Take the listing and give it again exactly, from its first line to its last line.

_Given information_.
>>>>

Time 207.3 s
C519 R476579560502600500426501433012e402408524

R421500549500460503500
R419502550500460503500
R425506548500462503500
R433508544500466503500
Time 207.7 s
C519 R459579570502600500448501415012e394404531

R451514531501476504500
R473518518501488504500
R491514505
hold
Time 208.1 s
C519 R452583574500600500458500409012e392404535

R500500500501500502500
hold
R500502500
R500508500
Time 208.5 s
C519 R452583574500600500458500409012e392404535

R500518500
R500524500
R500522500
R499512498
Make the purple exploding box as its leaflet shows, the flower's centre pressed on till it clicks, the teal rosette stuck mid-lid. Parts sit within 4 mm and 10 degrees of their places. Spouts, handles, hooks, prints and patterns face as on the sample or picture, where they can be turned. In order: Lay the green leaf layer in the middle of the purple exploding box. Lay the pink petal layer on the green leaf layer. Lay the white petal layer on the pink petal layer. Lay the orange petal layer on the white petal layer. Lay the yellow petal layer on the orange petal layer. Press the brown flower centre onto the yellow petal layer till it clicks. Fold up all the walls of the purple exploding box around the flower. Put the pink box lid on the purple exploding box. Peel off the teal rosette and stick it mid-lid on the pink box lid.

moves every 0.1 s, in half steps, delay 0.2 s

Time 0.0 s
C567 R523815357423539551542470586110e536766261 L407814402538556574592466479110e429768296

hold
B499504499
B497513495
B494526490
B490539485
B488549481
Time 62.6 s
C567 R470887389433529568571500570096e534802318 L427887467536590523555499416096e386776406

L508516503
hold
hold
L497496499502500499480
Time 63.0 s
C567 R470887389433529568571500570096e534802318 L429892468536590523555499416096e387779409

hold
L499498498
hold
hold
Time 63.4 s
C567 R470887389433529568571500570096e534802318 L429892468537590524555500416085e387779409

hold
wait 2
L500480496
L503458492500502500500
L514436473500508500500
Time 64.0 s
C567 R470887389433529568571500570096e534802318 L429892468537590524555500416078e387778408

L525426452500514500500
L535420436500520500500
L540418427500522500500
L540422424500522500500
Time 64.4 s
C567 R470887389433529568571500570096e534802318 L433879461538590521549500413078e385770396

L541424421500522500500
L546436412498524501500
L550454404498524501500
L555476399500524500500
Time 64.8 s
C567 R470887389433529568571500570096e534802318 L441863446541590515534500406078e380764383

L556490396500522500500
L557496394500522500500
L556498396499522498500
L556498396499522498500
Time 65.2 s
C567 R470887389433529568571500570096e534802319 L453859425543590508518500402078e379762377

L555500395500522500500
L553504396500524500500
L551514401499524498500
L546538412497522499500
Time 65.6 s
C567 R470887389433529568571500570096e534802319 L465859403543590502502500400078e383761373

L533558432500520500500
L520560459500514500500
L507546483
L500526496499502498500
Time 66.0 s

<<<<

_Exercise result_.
Time 207.3 s
C519 R476579560502600500426501433012e402408524

R421500549500460503500
R419502550500460503500
R425506548500462503500
R433508544500466503500
Time 207.7 s
C519 R459579570502600500448501415012e394404531

R451514531501476504500
R473518518501488504500
R491514505
hold
Time 208.1 s
C519 R452583574500600500458500409012e392404535

R500500500501500502500
hold
R500502500
R500508500
Time 208.5 s
C519 R452583574500600500458500409012e392404535

R500518500
R500524500
R500522500
R499512498
Make the purple exploding box as its leaflet shows, the flower's centre pressed on till it clicks, the teal rosette stuck mid-lid. Parts sit within 4 mm and 10 degrees of their places. Spouts, handles, hooks, prints and patterns face as on the sample or picture, where they can be turned. In order: Lay the green leaf layer in the middle of the purple exploding box. Lay the pink petal layer on the green leaf layer. Lay the white petal layer on the pink petal layer. Lay the orange petal layer on the white petal layer. Lay the yellow petal layer on the orange petal layer. Press the brown flower centre onto the yellow petal layer till it clicks. Fold up all the walls of the purple exploding box around the flower. Put the pink box lid on the purple exploding box. Peel off the teal rosette and stick it mid-lid on the pink box lid.

moves every 0.1 s, in half steps, delay 0.2 s

Time 0.0 s
C567 R523815357423539551542470586110e536766261 L407814402538556574592466479110e429768296

hold
B499504499
B497513495
B494526490
B490539485
B488549481
Time 62.6 s
C567 R470887389433529568571500570096e534802318 L427887467536590523555499416096e386776406

L508516503
hold
hold
L497496499502500499480
Time 63.0 s
C567 R470887389433529568571500570096e534802318 L429892468536590523555499416096e387779409

hold
L499498498
hold
hold
Time 63.4 s
C567 R470887389433529568571500570096e534802318 L429892468537590524555500416085e387779409

hold
wait 2
L500480496
L503458492500502500500
L514436473500508500500
Time 64.0 s
C567 R470887389433529568571500570096e534802318 L429892468537590524555500416078e387778408

L525426452500514500500
L535420436500520500500
L540418427500522500500
L540422424500522500500
Time 64.4 s
C567 R470887389433529568571500570096e534802318 L433879461538590521549500413078e385770396

L541424421500522500500
L546436412498524501500
L550454404498524501500
L555476399500524500500
Time 64.8 s
C567 R470887389433529568571500570096e534802318 L441863446541590515534500406078e380764383

L556490396500522500500
L557496394500522500500
L556498396499522498500
L556498396499522498500
Time 65.2 s
C567 R470887389433529568571500570096e534802319 L453859425543590508518500402078e379762377

L555500395500522500500
L553504396500524500500
L551514401499524498500
L546538412497522499500
Time 65.6 s
C567 R470887389433529568571500570096e534802319 L465859403543590502502500400078e383761373

L533558432500520500500
L520560459500514500500
L507546483
L500526496499502498500
Time 66.0 s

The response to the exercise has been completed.